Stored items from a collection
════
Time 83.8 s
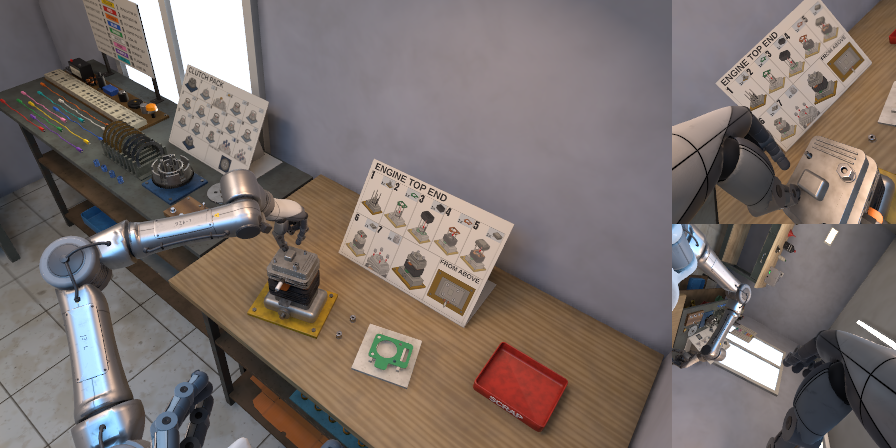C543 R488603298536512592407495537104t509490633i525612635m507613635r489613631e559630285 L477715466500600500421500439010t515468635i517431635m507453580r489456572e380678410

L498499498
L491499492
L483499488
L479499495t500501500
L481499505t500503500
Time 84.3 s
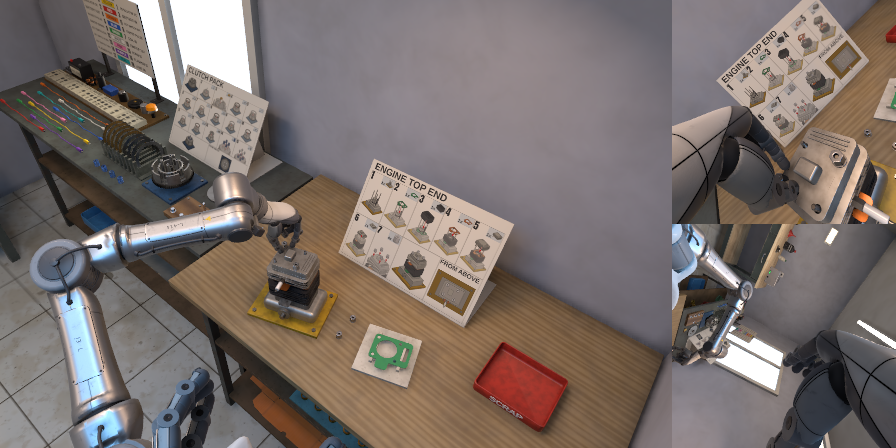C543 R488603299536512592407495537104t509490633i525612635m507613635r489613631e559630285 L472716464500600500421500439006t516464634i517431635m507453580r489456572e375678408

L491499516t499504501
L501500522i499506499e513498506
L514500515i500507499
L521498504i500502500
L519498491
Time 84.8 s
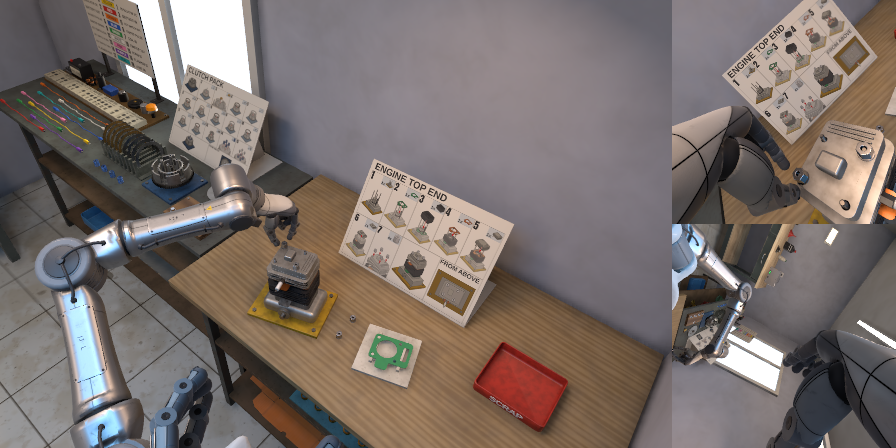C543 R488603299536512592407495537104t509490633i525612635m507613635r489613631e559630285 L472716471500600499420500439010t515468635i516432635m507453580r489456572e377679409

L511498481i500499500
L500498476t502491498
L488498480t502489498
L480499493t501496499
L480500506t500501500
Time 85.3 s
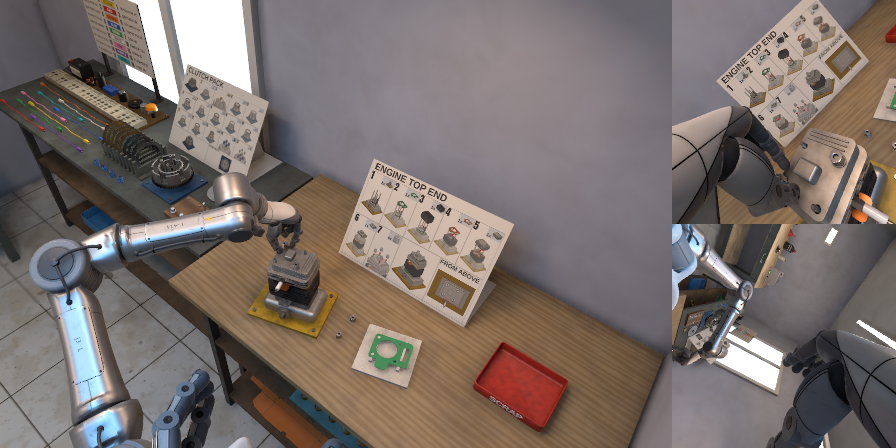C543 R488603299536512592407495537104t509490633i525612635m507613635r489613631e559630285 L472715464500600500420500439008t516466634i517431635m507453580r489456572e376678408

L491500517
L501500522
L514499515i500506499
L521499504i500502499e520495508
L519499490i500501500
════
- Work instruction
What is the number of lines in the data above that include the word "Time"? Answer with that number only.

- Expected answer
4